“‘No,’ says Kite, who was allers plain-spoken, ‘he ain’t, for a fact; and to tell ye the truth, Mr. Coombs, I can’t think of anything he favors so much as he does a dose of jalap.’
“‘Jalap,’ says my father, meditating and turning of the word over in his mouth—‘jalap. It’s bitter but wholesome, and as he’s the dose I’ve got to take whether or no, I’ll call him Jalap, and done with it.’
“He kep’ his word, and that’s how I come to be sot agin mussels.”
“I declare! I don’t blame you, Mr. Coombs,” said Phil, laughing at this quaint bit of family history; “and if I had been in your place I would have had it changed as soon as I grew up.”
“No,” said the mate, decidedly, “that wouldn’t have done, ’cause, you see, it were all owing to the name, for which Kite naturally felt responserble, that he come to be so friendly with me. Sorter trying to make up for what he’d did, ye understand; and his friendship, he being a powerful smart man, made me what I be.”
Phil wanted to laugh again at the evident pride with which the mate of the Seamew regarded his station in life, but realizing that it would be very rude, hastily changed the subject by inquiring: “By-the-way, Mr. Coombs, how soon do you think we shall be obliged to leave this island? If it wasn’t for my poor father’s anxiety I should like to stay here a month. You see, after what Serge has told me, I find there are ever so many things here that I want to see. In fact, I feel as if I must see a sea-otter. That is,” he added, mischievously, “it seems as if a sea-otter was the one thing I otter see.”
“Hey?” ejaculated the mate, taking his pipe from his mouth and gazing at Phil as though he feared something had gone wrong with the lad. Then, as a twinkle in the other’s eye betrayed him, he exclaimed: “Get along, ye young villain! We’ll stay here long enough to let you see all you want of this island, and more too, ef I’m not mightily mistaken in the weather. And now ye’d best follow your chum’s example and turn in, for ef ye ain’t sleepy, ye ought to be arter the day we’ve had and the to-morrows that is a-coming.”
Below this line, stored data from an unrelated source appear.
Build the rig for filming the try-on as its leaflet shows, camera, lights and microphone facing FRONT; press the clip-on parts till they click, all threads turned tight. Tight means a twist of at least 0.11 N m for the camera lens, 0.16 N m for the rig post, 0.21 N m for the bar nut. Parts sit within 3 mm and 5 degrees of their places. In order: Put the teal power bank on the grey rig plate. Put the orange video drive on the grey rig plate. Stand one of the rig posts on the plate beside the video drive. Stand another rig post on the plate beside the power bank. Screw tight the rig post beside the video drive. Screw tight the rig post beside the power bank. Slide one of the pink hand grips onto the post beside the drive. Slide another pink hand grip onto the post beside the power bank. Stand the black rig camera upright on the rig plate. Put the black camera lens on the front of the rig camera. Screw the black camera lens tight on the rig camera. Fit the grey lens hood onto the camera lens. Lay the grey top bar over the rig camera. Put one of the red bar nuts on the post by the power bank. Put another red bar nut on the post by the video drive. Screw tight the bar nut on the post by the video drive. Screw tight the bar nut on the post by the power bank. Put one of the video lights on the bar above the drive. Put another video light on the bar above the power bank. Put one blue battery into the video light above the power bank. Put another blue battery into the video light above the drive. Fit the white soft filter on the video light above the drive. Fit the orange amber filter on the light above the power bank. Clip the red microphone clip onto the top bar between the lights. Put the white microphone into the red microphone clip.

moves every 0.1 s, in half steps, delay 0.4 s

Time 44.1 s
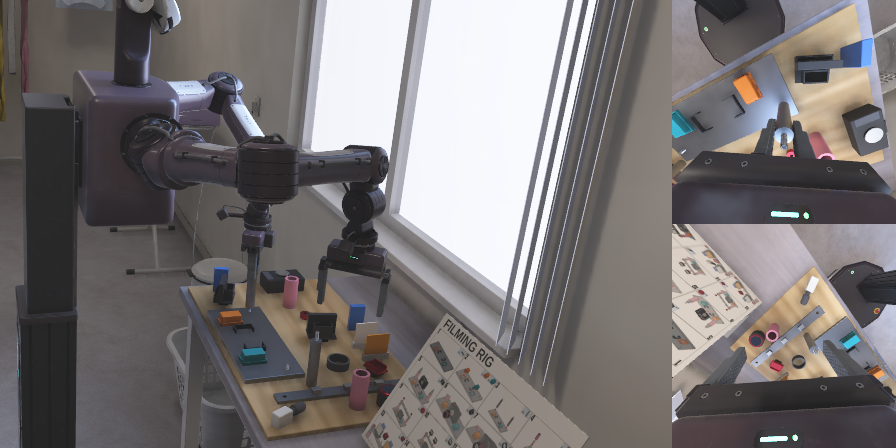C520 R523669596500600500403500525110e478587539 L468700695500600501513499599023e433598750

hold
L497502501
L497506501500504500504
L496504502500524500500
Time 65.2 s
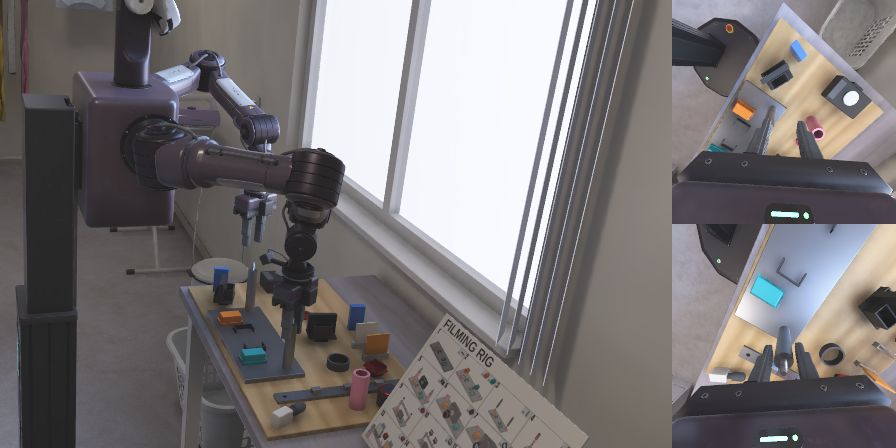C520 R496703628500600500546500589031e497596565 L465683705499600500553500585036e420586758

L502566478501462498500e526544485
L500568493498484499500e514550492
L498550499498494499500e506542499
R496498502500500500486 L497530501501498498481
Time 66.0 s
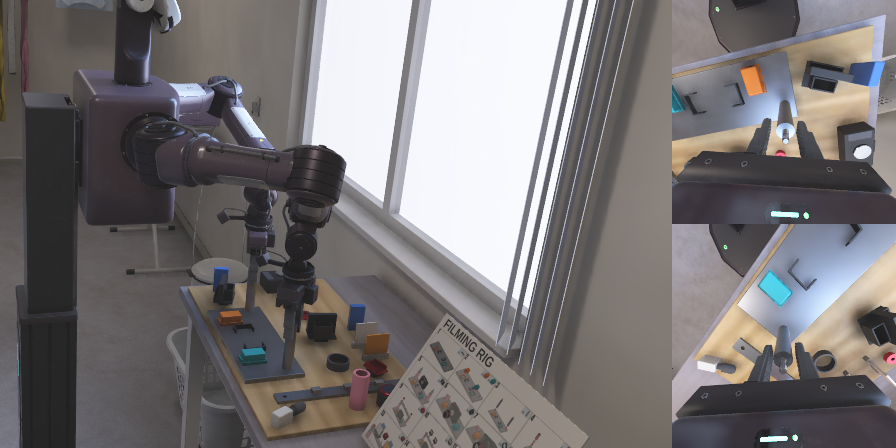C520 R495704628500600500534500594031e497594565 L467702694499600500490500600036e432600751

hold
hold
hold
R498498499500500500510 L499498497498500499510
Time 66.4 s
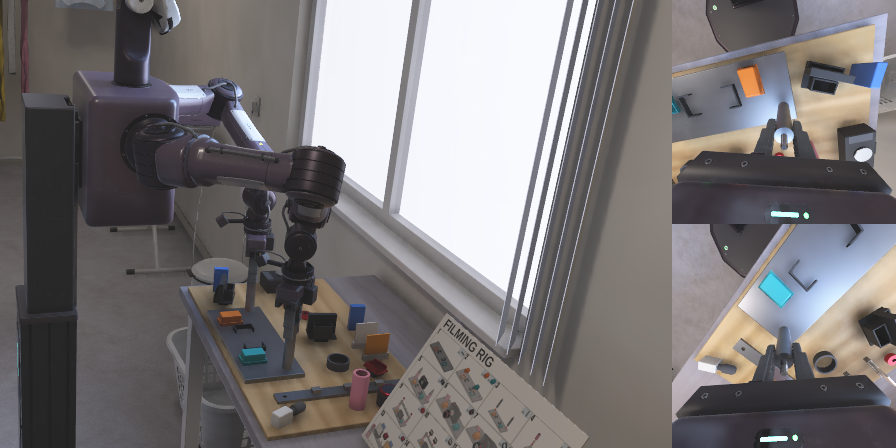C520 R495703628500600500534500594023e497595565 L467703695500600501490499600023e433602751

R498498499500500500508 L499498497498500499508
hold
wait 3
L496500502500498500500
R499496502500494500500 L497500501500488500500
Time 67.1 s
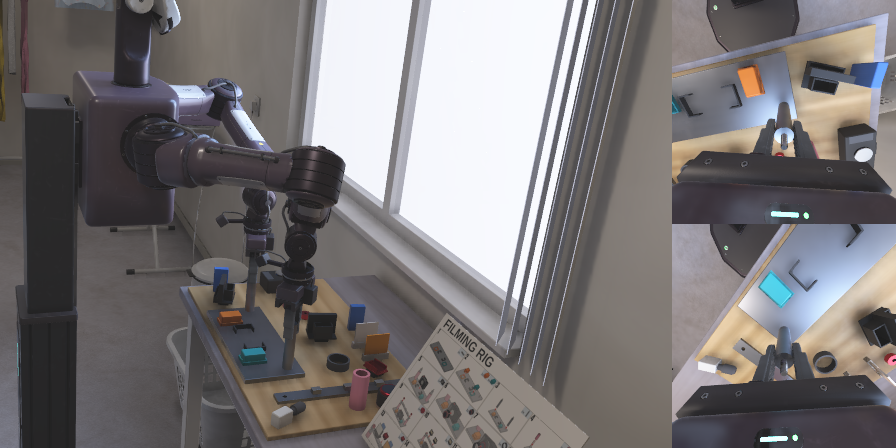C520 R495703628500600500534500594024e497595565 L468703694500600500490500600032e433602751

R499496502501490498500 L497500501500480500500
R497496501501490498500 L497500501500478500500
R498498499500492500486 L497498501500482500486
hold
So the three castaways on that desolate northern island slept on their mossy couch as soundly and peacefully as though in their bunks on board the Seamew or in the beds of their distant homes. All night long the wind howled about the stout walls of their shelter, the rain beat on the canvas roof above them, and a mighty roar from the sea filled the air; but none of these things disturbed them, and not until long after daylight did one of them awake.
For a solid week did the tempest rage with unabated fury, and long before the end of that time they were wearied almost beyond endurance with their enforced inaction and monotonous diet. To Phil in particular did the salmon and crabs, that he had thought so good on that first night, grow so distasteful that it became almost impossible for him to swallow the hated food.